苏轼:鱼书暗号避灾祸 弱毫万象写惠州

  在苏轼的一生中,“乌台诗案”是他遭遇过的最凶险事件。这场以诗文为导火索的政治风波,不仅暴露了宋代党争的残酷性,更揭示了古代保密密码活动与政治权力斗争的复杂纠葛。

  “乌台诗案”之后,苏轼对文字传播更为谨慎,例如他在贬谪惠州期间,虽仍通过书信与友人交流,但多回避敏感话题,甚至以“焚稿”方式避免文字留存。

  “乌台诗案”与“鱼书暗号”

  北宋元丰二年(1079年),44岁的苏轼调任湖州知州,他一到任,就给神宗皇帝写了一封《湖州谢上表》。这本是例行公事之作,奈何苏轼身上有着太浓郁的文人士大夫习气。他在文中表达了对新党排斥异己的不满,说自己“愚不适时,难以追陪新进”,又说“老不生事,或能牧养小民”,暗讽朝廷用人不当。这些文字经御史台断章取义,被扣上“谤讪新政”的罪名。
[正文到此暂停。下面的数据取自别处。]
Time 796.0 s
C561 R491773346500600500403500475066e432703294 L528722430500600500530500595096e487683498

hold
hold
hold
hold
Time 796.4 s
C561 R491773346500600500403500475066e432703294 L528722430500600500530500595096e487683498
  苏轼被押入御史台狱(御史台又称“乌台”)之后,“下狱即问五代有无誓书铁券,盖死囚则如此。他罪止问三代”。别的不问,先问有无免死铁券,可见苏轼的政敌誓要将他置之死地。

  在狱中,苏轼与长子苏迈约定,每日往狱中送餐,只送肉食或蔬菜,一旦大事不济,面临必死之局,则送鱼以告之。苏迈一日远出打点,不能即刻赶回,便委托一个朋友代为送食。这个朋友刚好是苏轼的铁杆粉丝,想着他在狱中受苦,便好心烧了一条鱼想为他补补身体。苏轼一见餐中有鱼,不禁大惊失色,以为自己面临必死的结局,便写下绝命诗《狱中寄子由》两首。
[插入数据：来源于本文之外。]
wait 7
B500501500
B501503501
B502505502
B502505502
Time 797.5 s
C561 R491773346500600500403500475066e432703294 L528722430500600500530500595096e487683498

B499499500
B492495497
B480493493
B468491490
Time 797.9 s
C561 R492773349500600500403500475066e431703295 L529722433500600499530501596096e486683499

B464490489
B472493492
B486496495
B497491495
  苏轼与苏迈的“鱼书暗号”是一则生动的保密密码案例,这一细节也映射出宋代文人面对信息管控时的生存智慧与无奈。

  “焚砚弃笔”与“弱毫写万象”

  从“乌台”出狱后,苏轼被贬为黄州团练副使。宋神宗驾崩后,高太后听政,苏轼一路扶摇直上,官至端明殿学士、翰林侍读学士、礼部尚书。接着又因为高太后去世而失去庇护,被政敌攻击贬谪至岭南惠州。十年之间,苏轼的仕途如过山车般跌宕起伏。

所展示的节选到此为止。